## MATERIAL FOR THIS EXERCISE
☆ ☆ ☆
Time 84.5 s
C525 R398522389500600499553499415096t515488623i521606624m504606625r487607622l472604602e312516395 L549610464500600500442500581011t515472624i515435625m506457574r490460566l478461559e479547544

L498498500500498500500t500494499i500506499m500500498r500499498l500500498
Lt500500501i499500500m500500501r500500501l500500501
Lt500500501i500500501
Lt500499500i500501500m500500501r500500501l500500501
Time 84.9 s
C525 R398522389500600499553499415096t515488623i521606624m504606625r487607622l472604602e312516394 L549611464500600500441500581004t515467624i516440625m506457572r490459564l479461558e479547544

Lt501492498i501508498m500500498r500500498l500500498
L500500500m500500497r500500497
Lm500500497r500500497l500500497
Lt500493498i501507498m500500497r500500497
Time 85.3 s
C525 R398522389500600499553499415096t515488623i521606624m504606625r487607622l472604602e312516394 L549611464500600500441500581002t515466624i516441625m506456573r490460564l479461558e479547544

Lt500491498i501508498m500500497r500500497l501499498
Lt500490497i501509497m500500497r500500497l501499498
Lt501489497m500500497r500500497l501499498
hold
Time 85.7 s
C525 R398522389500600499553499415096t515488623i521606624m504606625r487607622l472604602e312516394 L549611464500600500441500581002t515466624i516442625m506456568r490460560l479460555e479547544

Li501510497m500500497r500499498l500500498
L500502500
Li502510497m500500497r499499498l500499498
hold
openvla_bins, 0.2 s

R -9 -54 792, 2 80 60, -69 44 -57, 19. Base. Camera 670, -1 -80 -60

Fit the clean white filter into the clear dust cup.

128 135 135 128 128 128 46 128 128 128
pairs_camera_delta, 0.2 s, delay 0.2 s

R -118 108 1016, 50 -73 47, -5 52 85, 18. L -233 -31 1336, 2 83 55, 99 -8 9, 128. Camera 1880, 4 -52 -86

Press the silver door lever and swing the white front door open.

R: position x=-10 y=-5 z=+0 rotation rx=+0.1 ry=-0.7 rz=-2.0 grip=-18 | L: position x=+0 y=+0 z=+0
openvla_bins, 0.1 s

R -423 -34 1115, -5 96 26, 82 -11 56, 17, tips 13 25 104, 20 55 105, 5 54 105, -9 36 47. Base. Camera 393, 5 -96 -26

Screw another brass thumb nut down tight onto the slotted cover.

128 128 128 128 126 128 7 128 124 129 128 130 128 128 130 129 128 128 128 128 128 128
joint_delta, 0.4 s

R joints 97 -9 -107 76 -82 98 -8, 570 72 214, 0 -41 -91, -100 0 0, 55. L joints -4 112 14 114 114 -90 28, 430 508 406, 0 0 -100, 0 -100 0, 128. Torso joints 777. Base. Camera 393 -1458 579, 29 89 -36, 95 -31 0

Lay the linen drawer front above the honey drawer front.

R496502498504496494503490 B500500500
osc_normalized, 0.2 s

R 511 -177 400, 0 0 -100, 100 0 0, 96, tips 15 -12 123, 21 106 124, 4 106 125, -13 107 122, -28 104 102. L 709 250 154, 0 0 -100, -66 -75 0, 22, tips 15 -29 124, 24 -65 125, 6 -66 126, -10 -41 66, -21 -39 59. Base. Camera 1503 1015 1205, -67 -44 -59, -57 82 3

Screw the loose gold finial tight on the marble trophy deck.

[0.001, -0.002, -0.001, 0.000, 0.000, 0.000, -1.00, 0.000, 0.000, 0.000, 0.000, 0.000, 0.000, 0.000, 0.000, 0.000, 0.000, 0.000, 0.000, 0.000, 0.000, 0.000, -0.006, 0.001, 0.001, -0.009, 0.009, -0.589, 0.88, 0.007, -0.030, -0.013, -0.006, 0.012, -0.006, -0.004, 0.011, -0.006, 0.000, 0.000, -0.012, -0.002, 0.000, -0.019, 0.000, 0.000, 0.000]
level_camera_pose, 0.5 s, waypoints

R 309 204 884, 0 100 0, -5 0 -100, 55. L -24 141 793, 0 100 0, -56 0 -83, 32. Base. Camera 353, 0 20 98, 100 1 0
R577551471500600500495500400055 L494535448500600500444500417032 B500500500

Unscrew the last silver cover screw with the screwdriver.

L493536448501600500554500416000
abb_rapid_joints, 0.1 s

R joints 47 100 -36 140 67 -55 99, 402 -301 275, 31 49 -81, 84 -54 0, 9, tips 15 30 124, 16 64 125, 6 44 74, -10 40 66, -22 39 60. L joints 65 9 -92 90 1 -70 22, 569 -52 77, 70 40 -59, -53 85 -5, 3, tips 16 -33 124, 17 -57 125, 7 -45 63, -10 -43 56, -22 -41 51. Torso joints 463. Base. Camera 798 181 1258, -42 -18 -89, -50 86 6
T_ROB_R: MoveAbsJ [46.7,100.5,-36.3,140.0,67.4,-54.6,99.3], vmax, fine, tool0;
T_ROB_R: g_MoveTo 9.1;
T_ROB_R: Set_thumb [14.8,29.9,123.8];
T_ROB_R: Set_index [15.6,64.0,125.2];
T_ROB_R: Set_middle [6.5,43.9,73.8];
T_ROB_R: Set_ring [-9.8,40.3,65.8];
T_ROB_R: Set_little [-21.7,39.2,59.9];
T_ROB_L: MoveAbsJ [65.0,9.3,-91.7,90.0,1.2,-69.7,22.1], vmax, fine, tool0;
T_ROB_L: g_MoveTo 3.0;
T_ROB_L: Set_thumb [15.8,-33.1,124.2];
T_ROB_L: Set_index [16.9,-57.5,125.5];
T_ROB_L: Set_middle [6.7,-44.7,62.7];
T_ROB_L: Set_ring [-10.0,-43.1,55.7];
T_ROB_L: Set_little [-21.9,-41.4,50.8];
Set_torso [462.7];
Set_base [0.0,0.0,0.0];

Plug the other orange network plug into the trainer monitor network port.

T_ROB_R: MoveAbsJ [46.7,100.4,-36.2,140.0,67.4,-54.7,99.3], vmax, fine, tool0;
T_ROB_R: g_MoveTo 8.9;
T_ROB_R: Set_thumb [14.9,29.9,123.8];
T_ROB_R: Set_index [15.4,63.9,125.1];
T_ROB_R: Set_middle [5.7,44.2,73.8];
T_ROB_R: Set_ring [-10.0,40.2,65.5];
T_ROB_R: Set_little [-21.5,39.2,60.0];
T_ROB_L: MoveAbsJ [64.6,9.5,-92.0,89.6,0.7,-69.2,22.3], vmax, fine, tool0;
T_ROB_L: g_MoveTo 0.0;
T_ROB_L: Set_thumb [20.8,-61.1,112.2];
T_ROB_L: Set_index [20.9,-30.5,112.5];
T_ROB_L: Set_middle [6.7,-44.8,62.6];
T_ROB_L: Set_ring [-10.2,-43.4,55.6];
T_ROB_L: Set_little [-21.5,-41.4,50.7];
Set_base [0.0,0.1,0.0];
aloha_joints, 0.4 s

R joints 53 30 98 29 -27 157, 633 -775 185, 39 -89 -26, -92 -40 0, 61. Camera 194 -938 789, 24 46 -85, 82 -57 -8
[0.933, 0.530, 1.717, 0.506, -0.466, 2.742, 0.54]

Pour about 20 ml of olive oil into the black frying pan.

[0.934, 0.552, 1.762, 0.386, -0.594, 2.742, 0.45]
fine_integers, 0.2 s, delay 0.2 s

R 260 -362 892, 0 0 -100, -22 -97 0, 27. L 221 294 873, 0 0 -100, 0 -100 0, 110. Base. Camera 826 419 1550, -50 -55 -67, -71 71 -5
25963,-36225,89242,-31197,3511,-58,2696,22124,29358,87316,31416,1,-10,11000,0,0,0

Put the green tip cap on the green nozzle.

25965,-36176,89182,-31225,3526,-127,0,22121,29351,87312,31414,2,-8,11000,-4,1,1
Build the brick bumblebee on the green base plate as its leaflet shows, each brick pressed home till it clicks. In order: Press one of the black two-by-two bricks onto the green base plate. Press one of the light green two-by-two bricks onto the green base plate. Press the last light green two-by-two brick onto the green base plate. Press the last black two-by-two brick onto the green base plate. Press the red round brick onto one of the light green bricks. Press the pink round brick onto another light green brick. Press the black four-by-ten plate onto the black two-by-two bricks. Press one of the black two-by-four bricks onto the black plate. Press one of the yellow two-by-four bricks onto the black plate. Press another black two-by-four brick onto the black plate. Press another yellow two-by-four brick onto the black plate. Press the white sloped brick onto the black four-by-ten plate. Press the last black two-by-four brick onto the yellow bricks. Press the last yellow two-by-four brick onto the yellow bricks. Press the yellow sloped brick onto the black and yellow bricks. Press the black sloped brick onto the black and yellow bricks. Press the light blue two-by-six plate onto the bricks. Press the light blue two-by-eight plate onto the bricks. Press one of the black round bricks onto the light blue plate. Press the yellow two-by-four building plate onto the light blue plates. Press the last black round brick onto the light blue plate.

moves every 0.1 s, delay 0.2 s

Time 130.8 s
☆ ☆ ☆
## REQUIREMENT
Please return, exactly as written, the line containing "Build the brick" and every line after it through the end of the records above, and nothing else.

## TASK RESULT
Build the brick bumblebee on the green base plate as its leaflet shows, each brick pressed home till it clicks. In order: Press one of the black two-by-two bricks onto the green base plate. Press one of the light green two-by-two bricks onto the green base plate. Press the last light green two-by-two brick onto the green base plate. Press the last black two-by-two brick onto the green base plate. Press the red round brick onto one of the light green bricks. Press the pink round brick onto another light green brick. Press the black four-by-ten plate onto the black two-by-two bricks. Press one of the black two-by-four bricks onto the black plate. Press one of the yellow two-by-four bricks onto the black plate. Press another black two-by-four brick onto the black plate. Press another yellow two-by-four brick onto the black plate. Press the white sloped brick onto the black four-by-ten plate. Press the last black two-by-four brick onto the yellow bricks. Press the last yellow two-by-four brick onto the yellow bricks. Press the yellow sloped brick onto the black and yellow bricks. Press the black sloped brick onto the black and yellow bricks. Press the light blue two-by-six plate onto the bricks. Press the light blue two-by-eight plate onto the bricks. Press one of the black round bricks onto the light blue plate. Press the yellow two-by-four building plate onto the light blue plates. Press the last black round brick onto the light blue plate.

moves every 0.1 s, delay 0.2 s

Time 130.8 s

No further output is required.